La conjoncture actuelle invite à une gestion d’urgence, mais aussi à une transformation structurante d’un système dont dépendent plus de 300 millions de personnes en besoin d’assistance dans le monde[9]ALNAP, Global Humanitarian Assistance 2025, p. 32, https://alnap.hacdn.io/media/documents/GHA_Report_1408v1.pdf. Selon nous, cinq axes complémentaires de réforme se dégagent.

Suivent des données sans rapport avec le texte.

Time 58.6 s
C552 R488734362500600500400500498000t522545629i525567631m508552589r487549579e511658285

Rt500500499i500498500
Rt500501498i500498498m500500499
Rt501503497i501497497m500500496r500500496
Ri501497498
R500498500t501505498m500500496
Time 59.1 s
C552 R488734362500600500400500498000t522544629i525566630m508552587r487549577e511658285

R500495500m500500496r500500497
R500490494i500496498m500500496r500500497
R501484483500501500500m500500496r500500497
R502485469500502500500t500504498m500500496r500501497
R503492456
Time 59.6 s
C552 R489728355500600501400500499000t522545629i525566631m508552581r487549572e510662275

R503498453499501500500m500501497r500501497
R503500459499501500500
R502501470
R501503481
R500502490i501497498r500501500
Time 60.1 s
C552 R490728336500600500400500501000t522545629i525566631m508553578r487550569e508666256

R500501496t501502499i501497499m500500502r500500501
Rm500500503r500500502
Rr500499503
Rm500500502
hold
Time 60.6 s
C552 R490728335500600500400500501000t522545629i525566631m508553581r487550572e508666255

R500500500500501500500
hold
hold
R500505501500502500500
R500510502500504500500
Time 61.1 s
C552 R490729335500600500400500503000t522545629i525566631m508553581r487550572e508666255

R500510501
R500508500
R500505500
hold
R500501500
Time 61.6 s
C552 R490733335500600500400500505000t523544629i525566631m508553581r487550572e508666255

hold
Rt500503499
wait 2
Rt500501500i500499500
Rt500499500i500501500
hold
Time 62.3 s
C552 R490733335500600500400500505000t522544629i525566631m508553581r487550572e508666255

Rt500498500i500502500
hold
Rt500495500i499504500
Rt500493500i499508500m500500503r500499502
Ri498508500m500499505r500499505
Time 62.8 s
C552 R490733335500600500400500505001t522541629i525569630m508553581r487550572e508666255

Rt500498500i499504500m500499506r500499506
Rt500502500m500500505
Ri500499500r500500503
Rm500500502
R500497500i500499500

Mutualiser et optimiser les coûts de fonctionnement et de structure des organisations humanitaires

La qualité des critères et des coûts d’évaluation de l’aide internationale a fait l’objet d’analyses critiques qu’il conviendra d’investiguer dans un contexte de baisse générale des recettes[10]Marc-Antoine Pérouse de Montclos, « L’aide humanitaire dans les pays en développement : qui évalue qui ? », Mondes en développement, vol. 1, n° 153, 2011, p. 111-120, … Continue reading. La simplification des procédures (en intelligence avec les financeurs), la vigilance sur les coups de production, d’achat et de transport selon les pays concernés par l’aide internationale seront également à reconsidérer. Les niveaux de rémunération et de logement des acteurs expatriés de certaines organisations internationales font légitimement l’objet de critiques qui renforcent, dans une logique strictement financière, l’argumentaire pour davantage de place aux organisations locales dans la mise en oeuvre des projets. De la même façon, ce sont des considérations identiques qui ont contribué à augmenter considérablement ces dernières années les programmes reposant sur des transferts financiers directs aux familles, leur laissant ainsi le choix des priorités puisqu’elles seraient alors attentives à l’optimisation des achats. La réaffirmation de cette stratégie est d’autant plus cruciale que l’on assiste, depuis 2022, à une rétraction de ce type de programme. Si ces mesures ne sauraient combler à elles seules le déficit, elles créent des conditions de confiance pour toute montée en charge de nouvelles contributions.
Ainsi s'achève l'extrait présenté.